Fog is also introduced, more prominent at night. But maybe due to the small world design, its occlusion effect is not really felt – might be worth revisiting.
Designing a world with intention in game balance is truly a great takeaway. Definitely some ideas here I’d love to experiment with in future updates. Appreciate the thoughtful feedback!
~ Amira
1 Like
Truly so many great insights and resources. çok teşekkür ederim!
I’ve taken care to include the appropriate license, thank you for pointing me to a clear licensing guide, it truly helped.

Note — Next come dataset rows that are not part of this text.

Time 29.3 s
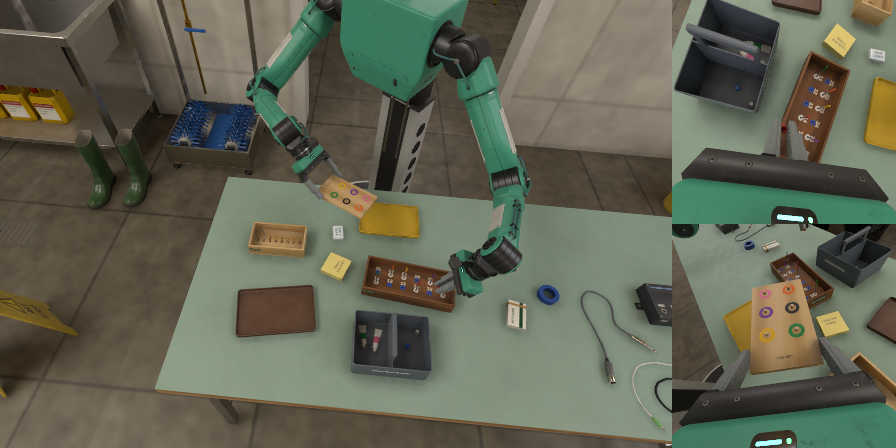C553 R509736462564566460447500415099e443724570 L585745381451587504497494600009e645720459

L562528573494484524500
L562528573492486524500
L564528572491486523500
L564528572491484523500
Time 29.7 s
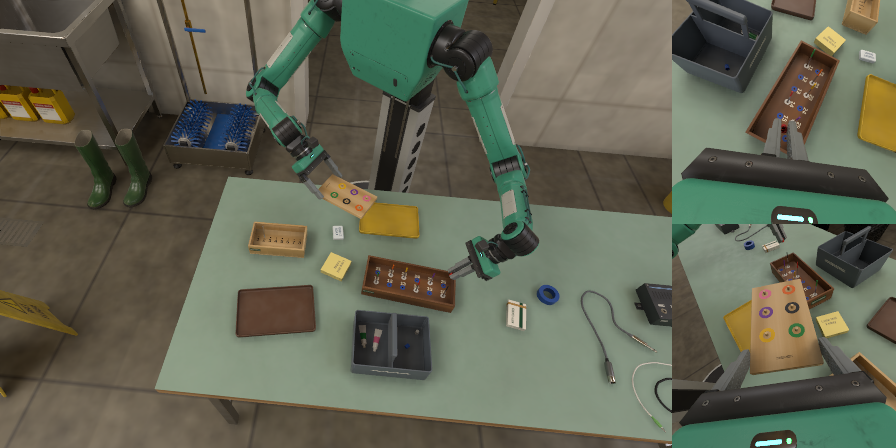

I agree that focusing on the character can make a bigger difference to the scene, so I’ve put a higher priority on this feature in the next update. Modelling a character in 3D with it’s own animation has been in my wishlist for quiet some time too 
Regarding the shader includes, I remember at some point getting unexpected colour results without them, but I’ll definitely revisit and see if they can be removed for optimisation. Thank you for going the extra mile to check my code as well, truly appreciate them a lot 
The stats and debug can be enabled via: Mistwood Cottage
The terrain was intentionally decimated in Blender to around 1,000 vertices for performance reasons, but you’re right — it does feel a bit wonky. I’ll experiment with adding more data points to smooth it out without hurting performance.